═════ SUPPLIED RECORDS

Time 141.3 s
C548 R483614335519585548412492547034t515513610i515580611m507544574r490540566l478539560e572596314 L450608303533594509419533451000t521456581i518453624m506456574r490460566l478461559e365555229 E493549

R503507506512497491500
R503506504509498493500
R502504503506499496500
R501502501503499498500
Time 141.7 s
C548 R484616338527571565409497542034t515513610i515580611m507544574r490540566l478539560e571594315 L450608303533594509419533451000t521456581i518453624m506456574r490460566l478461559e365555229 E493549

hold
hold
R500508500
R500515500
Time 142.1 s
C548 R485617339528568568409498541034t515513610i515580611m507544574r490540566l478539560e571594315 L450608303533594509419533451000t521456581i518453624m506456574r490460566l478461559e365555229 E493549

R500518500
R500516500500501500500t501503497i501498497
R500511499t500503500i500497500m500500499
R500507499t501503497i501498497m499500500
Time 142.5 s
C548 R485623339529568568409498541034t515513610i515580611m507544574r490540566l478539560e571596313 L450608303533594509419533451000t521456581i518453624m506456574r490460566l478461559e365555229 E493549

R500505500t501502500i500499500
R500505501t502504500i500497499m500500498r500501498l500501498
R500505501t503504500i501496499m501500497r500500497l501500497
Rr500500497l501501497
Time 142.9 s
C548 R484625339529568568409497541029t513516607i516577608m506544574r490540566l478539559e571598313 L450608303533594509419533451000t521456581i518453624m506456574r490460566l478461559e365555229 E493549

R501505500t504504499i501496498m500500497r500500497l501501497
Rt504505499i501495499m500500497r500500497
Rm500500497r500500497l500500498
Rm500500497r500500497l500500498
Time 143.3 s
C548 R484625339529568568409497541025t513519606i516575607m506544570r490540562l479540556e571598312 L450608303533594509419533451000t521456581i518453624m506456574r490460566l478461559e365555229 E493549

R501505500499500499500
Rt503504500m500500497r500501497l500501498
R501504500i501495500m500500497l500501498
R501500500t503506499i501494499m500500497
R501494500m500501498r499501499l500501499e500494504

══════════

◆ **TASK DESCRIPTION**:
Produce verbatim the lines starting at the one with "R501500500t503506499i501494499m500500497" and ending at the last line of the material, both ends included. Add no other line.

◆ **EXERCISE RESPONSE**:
R501500500t503506499i501494499m500500497
R501494500m500501498r499501499l500501499e500494504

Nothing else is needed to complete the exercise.